A glint, as if of the sun shining on a pair of opera glasses could be seen from a window across the way.
"We are being watched," he said slowly, turning and looking at me fixedly, "but I don't dare investigate lest it cost the lives of more unfortunates."
He stood for a moment in deep thought. Then he pulled out a suitcase and began silently to pack it.
. . . . . . . .
Although we had not dared to investigate, we knew that from a building, across the street, emissaries of the Clutching Hand were watching for our signal of surrender.
The fact was, as we found out later, that in a poorly furnished room, much after the fashion of that which, with the help of the authorities, we had once raided in the suburbs, there were at that moment two crooks.
One of them was the famous, or rather the infamous, Professor LeCroix, with whom in a disguise as a doctor we had already had some experience when he stole from the Hillside Sanitarium the twilight sleep drugs. The other was the young secretary of the Clutching Hand who had given the warning at the suburban headquarters at the time when they were endeavoring to transfuse Elaine Dodge's blood to save the life of the crook whom she had shot.
This was the new headquarters of the master criminal, very carefully guarded.

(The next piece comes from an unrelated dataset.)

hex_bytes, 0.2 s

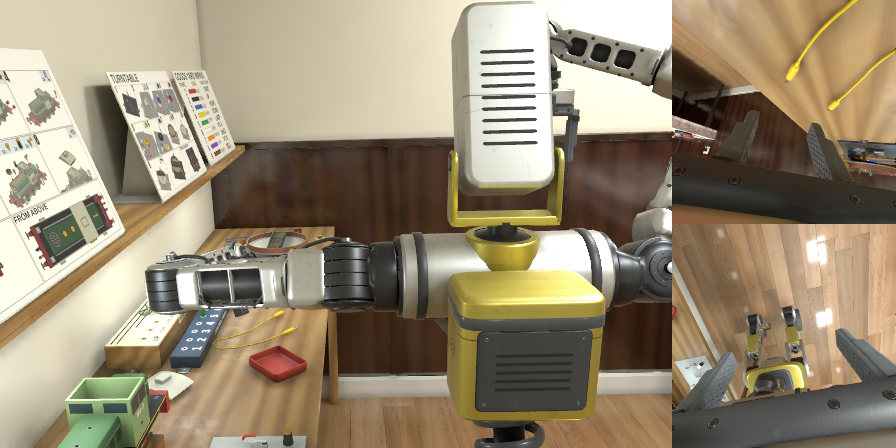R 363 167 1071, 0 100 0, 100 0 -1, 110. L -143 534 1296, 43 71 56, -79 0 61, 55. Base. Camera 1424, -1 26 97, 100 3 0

"Look!" cried LeCroix, very much elated at the effect that had been produced by his infra-red rays, "There is the sign—the vase of flowers. We have got him this time!"
LeCroix gleefully patted a peculiar instrument beside him. Apparently it was a combination of powerful electric arcs, the rays of which were shot through a funnel-like arrangement into a converter or, rather, a sort of concentration apparatus from which the dread power could be released through a tube-like affair at one end. It was his infra-red heat wave, F-ray, engine.